二度三度、小石は跳ねて足元まで転がってくる。
「私は死亡した時点で消える。そうすれば、このアバターははれてお前のもとに戻る。……だが、お前も負ければ、相応に失うものがあると言うのを覚えておくといい」
恫喝の類だとは感じなかった、ただ淡々と事実を語っているようで、むしろこちらを気遣っている感じすらした。
それが訝しくて眉をひそめる。
「アイはバランサーだ、リスクもリターンも両方に乗るようにする。当然だろ」
そう擁護するAIルルの表情は優しげに懐かしむようで、AI同士、随分と仲がよかったみたいだ。

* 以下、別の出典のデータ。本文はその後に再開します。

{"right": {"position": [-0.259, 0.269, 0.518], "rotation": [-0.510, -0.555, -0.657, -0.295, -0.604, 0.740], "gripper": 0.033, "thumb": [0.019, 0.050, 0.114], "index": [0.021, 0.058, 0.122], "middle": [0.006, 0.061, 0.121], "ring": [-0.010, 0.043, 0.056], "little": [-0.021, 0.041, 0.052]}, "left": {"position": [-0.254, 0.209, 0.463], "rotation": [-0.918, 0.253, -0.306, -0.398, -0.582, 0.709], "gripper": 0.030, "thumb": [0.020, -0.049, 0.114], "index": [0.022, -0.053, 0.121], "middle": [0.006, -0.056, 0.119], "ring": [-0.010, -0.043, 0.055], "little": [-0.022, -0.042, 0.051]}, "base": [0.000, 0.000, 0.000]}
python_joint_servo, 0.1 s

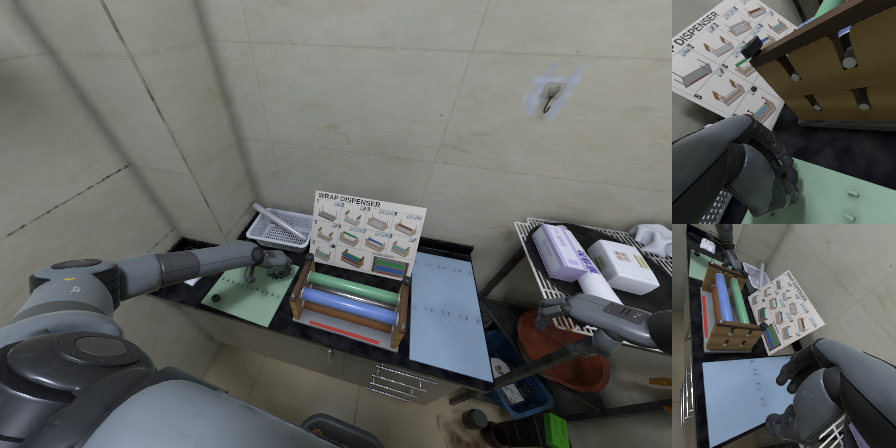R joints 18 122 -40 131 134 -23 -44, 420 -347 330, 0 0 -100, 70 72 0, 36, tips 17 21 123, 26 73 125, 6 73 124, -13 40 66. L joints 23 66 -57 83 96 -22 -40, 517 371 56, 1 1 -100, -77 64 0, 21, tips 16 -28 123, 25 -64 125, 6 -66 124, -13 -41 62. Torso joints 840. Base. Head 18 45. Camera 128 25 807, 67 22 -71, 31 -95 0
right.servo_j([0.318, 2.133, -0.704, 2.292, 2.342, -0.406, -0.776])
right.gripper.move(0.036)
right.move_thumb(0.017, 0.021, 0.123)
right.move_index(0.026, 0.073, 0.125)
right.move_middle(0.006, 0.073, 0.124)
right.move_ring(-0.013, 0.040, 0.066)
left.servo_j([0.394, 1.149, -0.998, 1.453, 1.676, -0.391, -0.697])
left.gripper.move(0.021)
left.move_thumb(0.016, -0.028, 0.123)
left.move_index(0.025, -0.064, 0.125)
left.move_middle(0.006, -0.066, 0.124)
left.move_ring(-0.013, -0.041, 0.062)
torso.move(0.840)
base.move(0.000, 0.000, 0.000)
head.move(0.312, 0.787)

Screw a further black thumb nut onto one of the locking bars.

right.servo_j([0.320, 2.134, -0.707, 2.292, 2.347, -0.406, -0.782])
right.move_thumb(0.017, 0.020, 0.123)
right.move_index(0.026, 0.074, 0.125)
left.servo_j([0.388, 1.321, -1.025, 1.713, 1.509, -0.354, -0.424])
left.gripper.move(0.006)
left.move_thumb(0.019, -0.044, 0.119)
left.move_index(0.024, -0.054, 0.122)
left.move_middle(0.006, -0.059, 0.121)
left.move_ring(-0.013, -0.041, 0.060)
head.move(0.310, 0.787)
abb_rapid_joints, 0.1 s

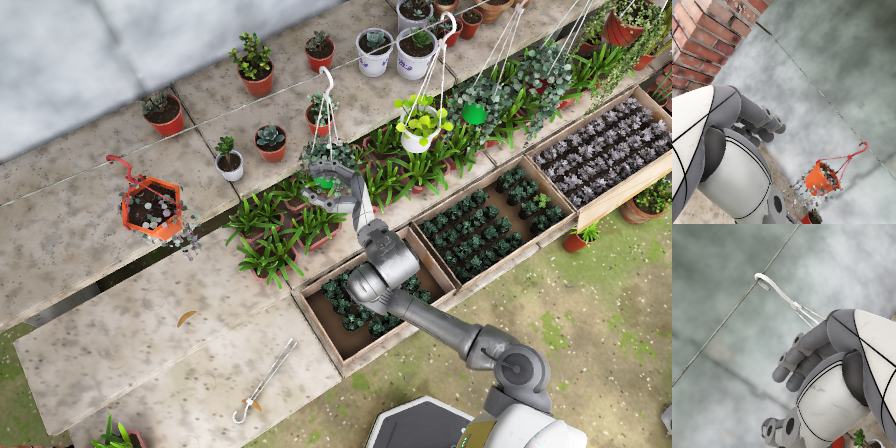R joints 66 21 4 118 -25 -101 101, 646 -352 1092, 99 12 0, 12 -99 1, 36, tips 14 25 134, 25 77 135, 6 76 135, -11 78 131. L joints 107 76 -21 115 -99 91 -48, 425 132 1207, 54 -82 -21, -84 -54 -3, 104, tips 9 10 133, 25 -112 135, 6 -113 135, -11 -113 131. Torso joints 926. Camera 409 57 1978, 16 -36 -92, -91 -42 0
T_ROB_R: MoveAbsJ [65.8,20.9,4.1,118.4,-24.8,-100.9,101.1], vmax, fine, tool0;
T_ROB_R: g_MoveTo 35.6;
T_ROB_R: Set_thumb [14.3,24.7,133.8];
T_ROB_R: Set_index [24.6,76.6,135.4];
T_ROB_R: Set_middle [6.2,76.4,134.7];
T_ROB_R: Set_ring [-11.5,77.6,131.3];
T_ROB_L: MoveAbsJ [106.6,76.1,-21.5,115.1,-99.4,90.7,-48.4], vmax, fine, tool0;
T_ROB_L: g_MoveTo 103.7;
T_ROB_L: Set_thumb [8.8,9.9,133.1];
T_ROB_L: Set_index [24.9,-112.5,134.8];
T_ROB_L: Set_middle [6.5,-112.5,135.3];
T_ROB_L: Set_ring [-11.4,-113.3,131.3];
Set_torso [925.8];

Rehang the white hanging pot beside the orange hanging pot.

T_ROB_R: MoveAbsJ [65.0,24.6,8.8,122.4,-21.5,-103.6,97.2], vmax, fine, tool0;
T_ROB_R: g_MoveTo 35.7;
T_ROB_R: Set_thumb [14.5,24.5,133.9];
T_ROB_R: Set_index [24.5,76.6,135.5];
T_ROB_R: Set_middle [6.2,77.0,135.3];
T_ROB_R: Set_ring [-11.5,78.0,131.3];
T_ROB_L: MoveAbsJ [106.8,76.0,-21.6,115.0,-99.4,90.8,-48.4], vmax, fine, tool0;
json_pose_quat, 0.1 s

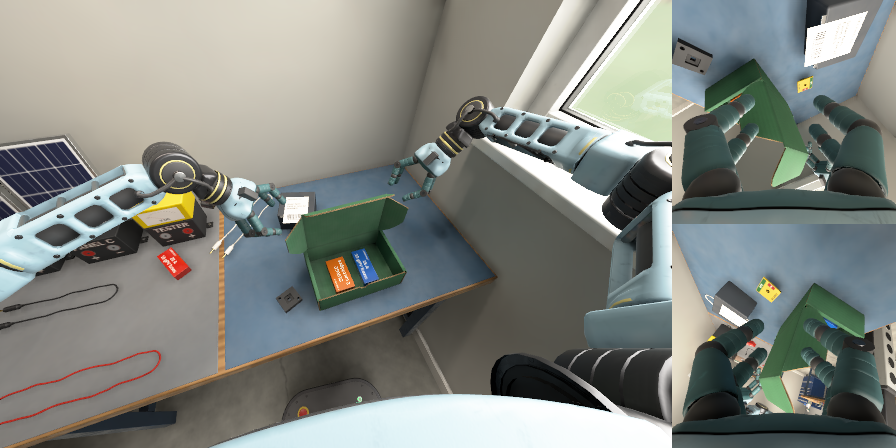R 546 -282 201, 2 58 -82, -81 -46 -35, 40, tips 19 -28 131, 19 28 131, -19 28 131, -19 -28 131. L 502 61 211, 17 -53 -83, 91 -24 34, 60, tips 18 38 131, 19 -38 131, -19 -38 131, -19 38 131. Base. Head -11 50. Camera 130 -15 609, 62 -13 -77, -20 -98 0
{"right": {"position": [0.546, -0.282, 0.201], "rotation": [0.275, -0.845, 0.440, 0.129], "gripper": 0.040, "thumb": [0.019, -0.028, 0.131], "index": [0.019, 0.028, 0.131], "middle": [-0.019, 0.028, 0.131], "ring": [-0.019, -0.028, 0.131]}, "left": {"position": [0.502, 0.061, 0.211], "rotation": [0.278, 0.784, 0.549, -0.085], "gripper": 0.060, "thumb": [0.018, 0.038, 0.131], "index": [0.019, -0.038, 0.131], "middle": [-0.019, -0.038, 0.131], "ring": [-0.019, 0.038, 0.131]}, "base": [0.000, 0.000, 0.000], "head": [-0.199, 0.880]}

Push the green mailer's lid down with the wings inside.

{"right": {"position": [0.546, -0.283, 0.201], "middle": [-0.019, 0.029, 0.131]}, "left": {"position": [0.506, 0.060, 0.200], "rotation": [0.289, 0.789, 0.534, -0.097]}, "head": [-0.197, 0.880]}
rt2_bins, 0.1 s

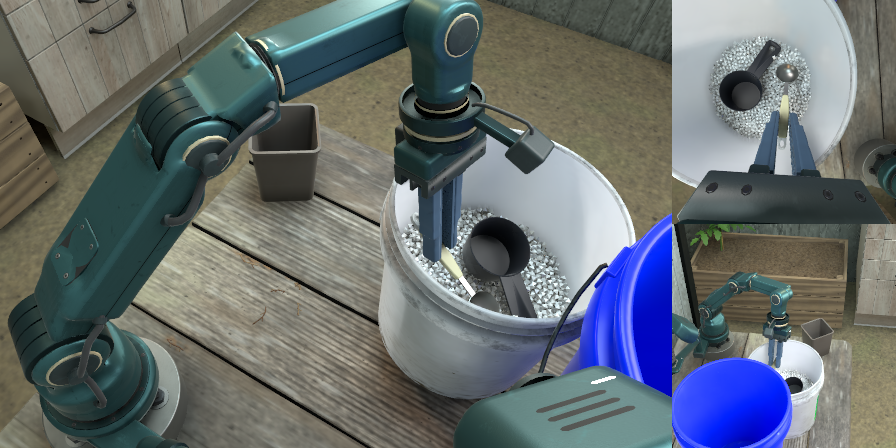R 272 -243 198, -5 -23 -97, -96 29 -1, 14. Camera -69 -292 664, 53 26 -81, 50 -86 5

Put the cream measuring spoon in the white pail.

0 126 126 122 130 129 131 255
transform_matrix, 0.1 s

それはそれとしてあのスライムは次にあったら引っ張ってやりたい。
「……まぁ、もとより……もう私に失うものなんてないんだ。リスクなんて今更だ」
アバターもアイテムも禄なものがない。
価値のあったものは目の前の存在に全て奪われたのだ。
「それはお前が価値がないと決めるつけているだけじゃないのか? 目的に付随して得てしまったモノだから、その価値を見失っているだけかもしれないだろ」
「私の……一番大切なモノを奪ったお前が……私にそれを言うのか……」
「言うさ。私の生まれに恥ずべきものなんてない」
堂々とAIルルは言う。
そうありたいと願ったように。
どうしようもない羨望が鬱屈としたものへと変わっていく。
「それが誰かを押し退けた生だとしても、これは私の命だ。……返して欲しければ奪い取るといい」
「言われなくても……」
インターバルの終わりがアナウンスされる。
──「私がルル様なんだから」
声が重なった。
AIルルの方が先に転送され、続くように試合会場へと飛ばされる。
コロシアムの中心に無造作に立つ。
観客の歓声が響く。相変わらずテトテトニャンが何かを言っている。
耳を澄ましたところで微妙に周波数を弄られているのか何を言っているのかわからない。
それも集中するには丁度いい、不要なものから意識を飛ばし、全てをたった一人へと向ける。
目の前に立つAIルルの剣を抜く音だけが鮮明に響く。
最近、手に慣れだした黒い剣を鞘からゆっくりと引き抜いた。
互いに剣を構える。
剣の持ち方も──
間合いも──
息遣いすらも──
全てが鏡合わせ。
当たり前だ。目の前に立つのは理想の自分だったはずのモノ。
全ての元凶にして、私の全て。
開始のカウントダウンがゆっくりと進む。
「さぁ……ゲームを始めようか!」
AIルルが叫ぶ。
カウントダウンが0となり、弾けるように同時に大地を蹴り、距離を詰めた。